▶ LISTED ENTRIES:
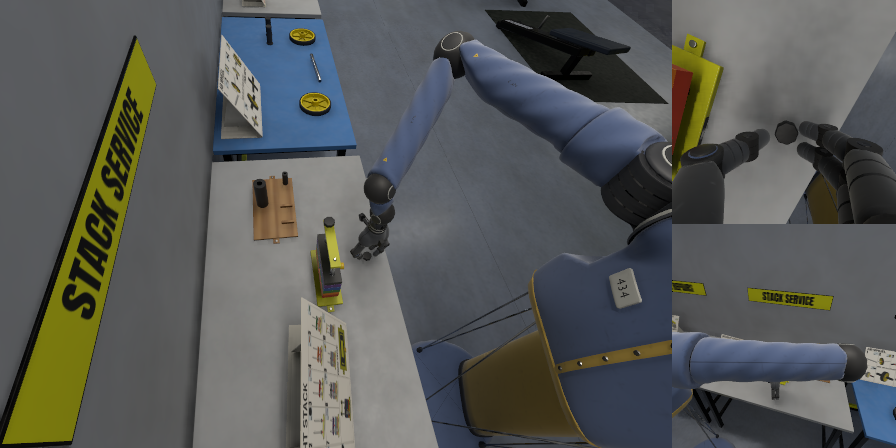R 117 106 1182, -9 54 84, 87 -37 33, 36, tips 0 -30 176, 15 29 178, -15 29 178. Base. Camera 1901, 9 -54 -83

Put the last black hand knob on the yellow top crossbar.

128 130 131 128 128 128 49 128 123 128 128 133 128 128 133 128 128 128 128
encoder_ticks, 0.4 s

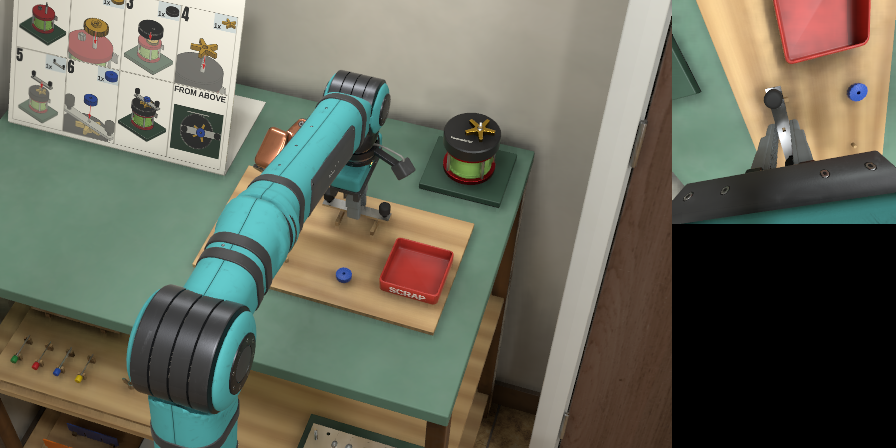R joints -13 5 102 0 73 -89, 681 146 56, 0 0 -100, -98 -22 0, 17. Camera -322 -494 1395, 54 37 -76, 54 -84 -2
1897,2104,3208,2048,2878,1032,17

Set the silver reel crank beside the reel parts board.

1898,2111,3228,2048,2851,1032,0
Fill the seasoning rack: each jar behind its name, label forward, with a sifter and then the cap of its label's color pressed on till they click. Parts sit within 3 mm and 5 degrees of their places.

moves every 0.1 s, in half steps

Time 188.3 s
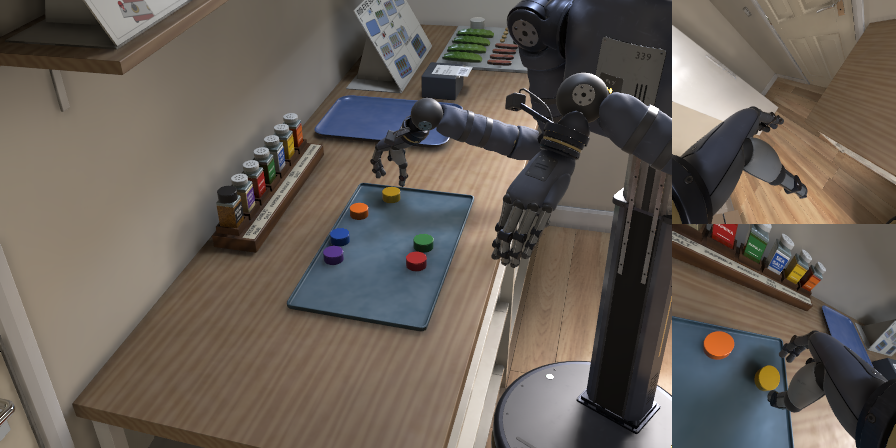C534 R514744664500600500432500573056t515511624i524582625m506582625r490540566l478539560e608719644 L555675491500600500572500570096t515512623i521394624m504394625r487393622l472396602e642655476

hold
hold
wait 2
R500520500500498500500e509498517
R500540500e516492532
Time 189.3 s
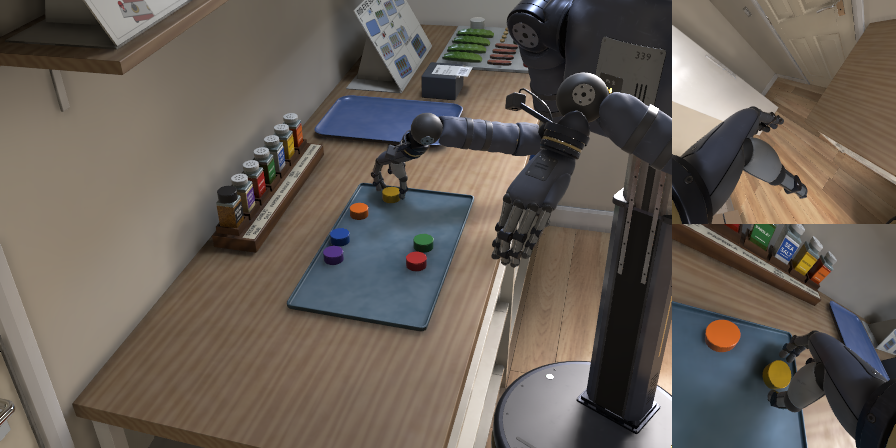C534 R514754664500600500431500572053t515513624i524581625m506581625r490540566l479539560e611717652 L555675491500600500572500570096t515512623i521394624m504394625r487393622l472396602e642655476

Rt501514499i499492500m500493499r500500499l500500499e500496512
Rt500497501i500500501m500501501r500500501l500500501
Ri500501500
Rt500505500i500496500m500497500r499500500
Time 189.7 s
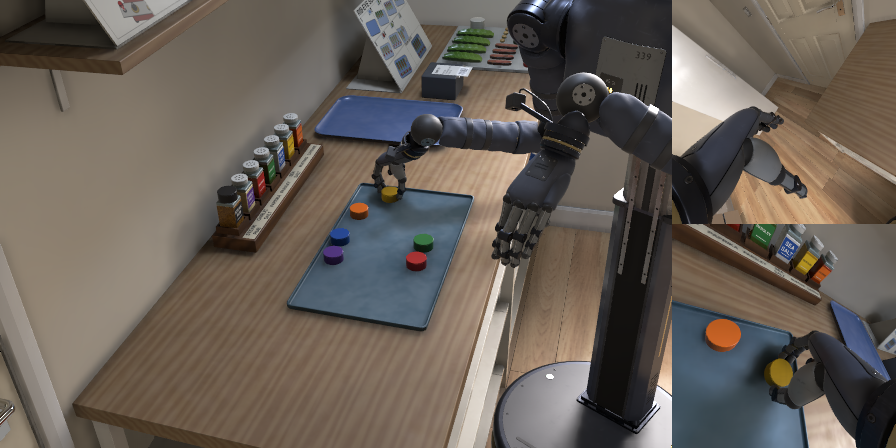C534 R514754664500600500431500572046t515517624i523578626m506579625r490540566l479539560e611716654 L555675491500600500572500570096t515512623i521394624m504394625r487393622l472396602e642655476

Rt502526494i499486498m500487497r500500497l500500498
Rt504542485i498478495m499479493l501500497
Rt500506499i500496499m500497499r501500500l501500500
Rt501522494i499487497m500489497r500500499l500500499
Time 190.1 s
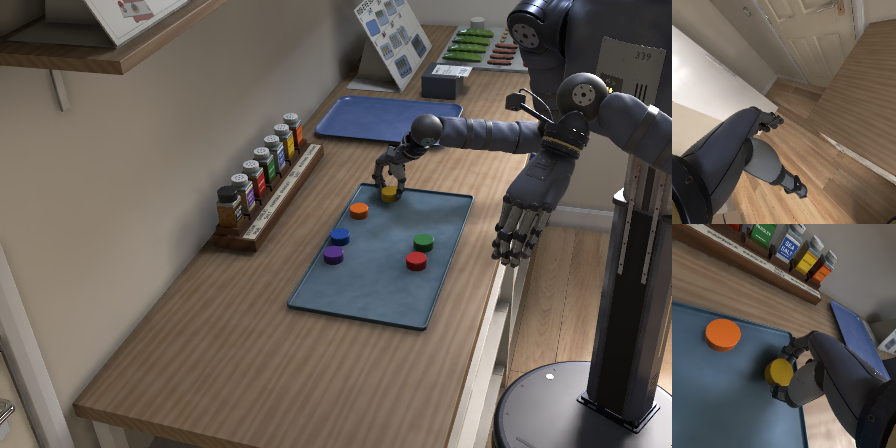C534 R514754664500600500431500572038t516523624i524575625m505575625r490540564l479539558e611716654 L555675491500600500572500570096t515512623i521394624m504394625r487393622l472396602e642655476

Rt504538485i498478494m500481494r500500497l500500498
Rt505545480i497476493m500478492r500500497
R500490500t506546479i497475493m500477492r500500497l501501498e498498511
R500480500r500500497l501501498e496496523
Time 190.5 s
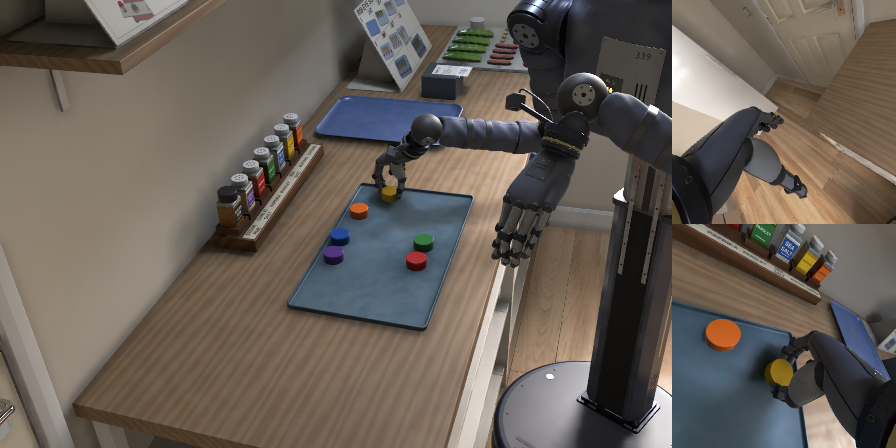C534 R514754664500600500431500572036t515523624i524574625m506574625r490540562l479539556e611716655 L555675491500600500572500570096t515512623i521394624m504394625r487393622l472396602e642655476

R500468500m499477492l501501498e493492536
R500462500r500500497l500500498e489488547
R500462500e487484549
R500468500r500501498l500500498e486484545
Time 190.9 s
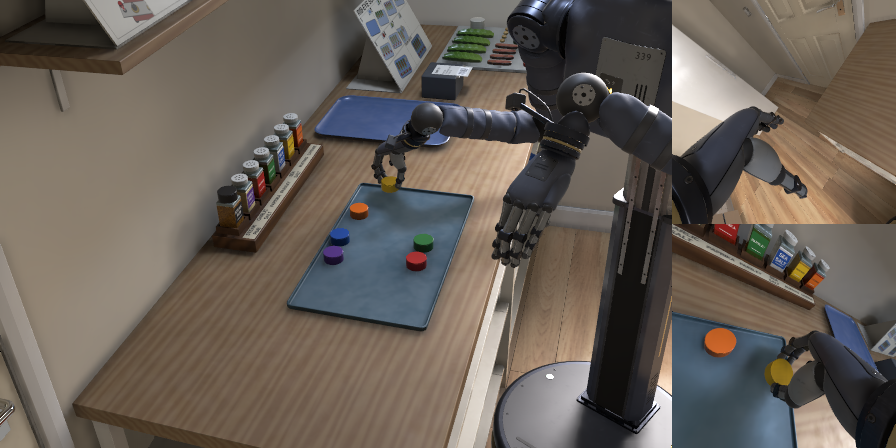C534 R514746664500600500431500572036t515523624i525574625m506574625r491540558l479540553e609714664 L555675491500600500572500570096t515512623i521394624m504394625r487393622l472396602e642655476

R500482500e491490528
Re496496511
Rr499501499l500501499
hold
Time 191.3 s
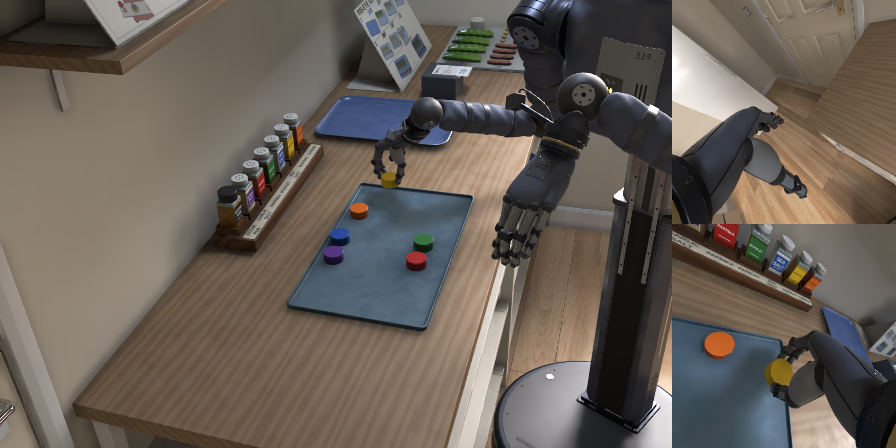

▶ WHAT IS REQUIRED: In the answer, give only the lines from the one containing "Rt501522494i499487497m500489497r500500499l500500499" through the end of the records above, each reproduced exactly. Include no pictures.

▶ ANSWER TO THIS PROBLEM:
Rt501522494i499487497m500489497r500500499l500500499
Time 190.1 s
C534 R514754664500600500431500572038t516523624i524575625m505575625r490540564l479539558e611716654 L555675491500600500572500570096t515512623i521394624m504394625r487393622l472396602e642655476

Rt504538485i498478494m500481494r500500497l500500498
Rt505545480i497476493m500478492r500500497
R500490500t506546479i497475493m500477492r500500497l501501498e498498511
R500480500r500500497l501501498e496496523
Time 190.5 s
C534 R514754664500600500431500572036t515523624i524574625m506574625r490540562l479539556e611716655 L555675491500600500572500570096t515512623i521394624m504394625r487393622l472396602e642655476

R500468500m499477492l501501498e493492536
R500462500r500500497l500500498e489488547
R500462500e487484549
R500468500r500501498l500500498e486484545
Time 190.9 s
C534 R514746664500600500431500572036t515523624i525574625m506574625r491540558l479540553e609714664 L555675491500600500572500570096t515512623i521394624m504394625r487393622l472396602e642655476

R500482500e491490528
Re496496511
Rr499501499l500501499
hold
Time 191.3 s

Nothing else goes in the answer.